Baltimore City Council President Brandon Scott on Friday said that a disproportionate number of Baltimore City voters, compared to other jurisdictions, have not received their ballots for the June 2 primary election, which is less than three weeks away.

“Voters across the state of Maryland, in Baltimore County and other [jurisdictions], have received their ballots, but not here in Baltimore City,” he said. “Every day we are now hearing from people who are concerned about their ballots.”

Scott, who is running for mayor of Baltimore, said the Maryland State Board of Elections and the Baltimore City Board of Elections have told him that the ballots are in the mail.

But Scott said that isn’t good enough and he called on the state and city election boards to tell him and Baltimore City residents exactly where their ballots are “without excuses.”
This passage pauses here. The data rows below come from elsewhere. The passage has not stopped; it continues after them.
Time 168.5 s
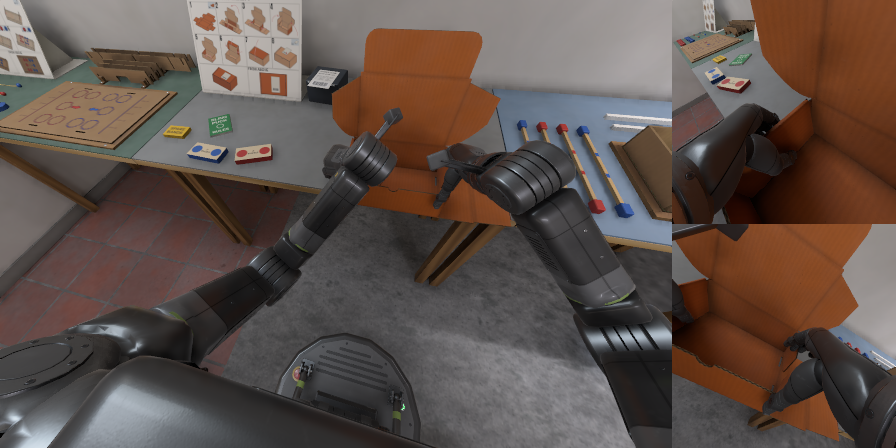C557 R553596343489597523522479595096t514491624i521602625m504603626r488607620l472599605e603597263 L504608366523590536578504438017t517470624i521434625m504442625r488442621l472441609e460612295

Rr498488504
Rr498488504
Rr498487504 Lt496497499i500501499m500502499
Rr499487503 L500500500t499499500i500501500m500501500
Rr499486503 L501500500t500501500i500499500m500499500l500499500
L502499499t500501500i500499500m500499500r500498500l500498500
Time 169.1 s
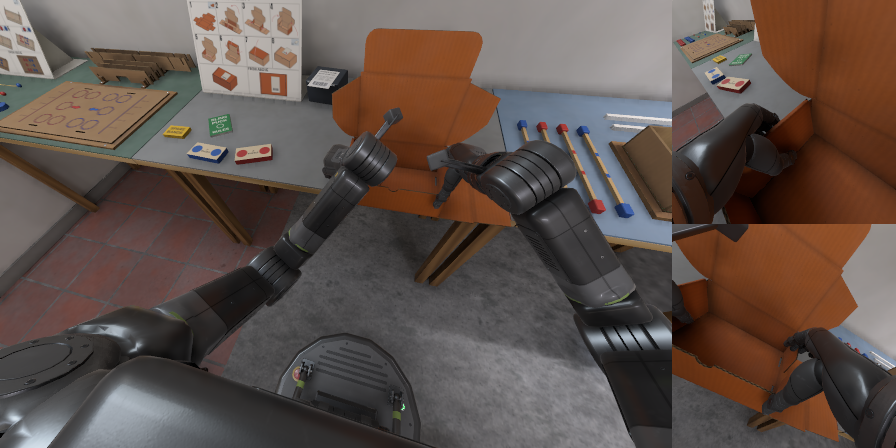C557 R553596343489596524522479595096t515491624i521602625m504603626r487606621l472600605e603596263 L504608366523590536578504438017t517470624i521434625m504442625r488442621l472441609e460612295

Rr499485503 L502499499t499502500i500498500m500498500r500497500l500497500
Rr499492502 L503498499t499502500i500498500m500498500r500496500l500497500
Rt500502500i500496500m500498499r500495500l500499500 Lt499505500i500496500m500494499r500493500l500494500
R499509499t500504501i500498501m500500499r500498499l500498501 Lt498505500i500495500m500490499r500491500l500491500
“Some things are more important than who wins the election. The right to vote is more important than that,” he said. “We cannot disenfranchise people, especially when they are living through one of the most trying times in over a generation.”

The Maryland Board of Elections today tweeted out advisories for Baltimore City, Montgomery County and Prince George’s County to let residents know their “ballots are being processed by the USPS.”
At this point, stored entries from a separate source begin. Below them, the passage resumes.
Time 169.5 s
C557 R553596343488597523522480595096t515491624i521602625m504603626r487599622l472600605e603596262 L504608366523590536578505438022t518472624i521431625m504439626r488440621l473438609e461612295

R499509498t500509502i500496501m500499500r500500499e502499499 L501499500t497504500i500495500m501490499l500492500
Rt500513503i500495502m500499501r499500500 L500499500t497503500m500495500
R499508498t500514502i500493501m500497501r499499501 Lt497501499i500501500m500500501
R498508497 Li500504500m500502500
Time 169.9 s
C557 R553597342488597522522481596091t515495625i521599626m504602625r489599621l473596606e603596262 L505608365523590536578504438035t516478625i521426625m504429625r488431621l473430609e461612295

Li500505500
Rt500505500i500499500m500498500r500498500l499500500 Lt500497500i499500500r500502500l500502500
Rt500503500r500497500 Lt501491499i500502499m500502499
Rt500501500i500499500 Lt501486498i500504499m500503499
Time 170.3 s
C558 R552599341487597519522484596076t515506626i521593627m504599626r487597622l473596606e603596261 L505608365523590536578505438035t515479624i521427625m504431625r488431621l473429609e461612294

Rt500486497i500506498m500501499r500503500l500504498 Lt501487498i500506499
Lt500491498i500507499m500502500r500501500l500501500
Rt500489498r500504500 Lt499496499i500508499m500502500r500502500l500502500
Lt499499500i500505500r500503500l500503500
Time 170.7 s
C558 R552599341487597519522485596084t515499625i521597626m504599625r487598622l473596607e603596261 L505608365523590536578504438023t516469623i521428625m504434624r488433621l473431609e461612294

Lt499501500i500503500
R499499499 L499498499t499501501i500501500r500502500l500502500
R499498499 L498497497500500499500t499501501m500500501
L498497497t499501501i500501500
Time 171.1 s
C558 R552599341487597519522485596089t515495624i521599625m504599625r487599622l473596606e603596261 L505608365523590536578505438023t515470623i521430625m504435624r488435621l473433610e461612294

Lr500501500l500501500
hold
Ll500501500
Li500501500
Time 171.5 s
Baltimoreans should star receiving them tomorrow and “and into next week,” the board said.

Scott said that 20,000 residents of Maryland’s 7th Congressional District did not receive their ballots for that district’s special election on April 28.

He added that some people received their ballots on the day of the election and were not able to postmark them in time, while some people received their ballots days after the election had concluded.

Scott said the issues need to be fixed in time for voters to participate in the primary election on June 2.

“This is something that we have to do because we know Baltimore is eager to participate in this upcoming election,” he said.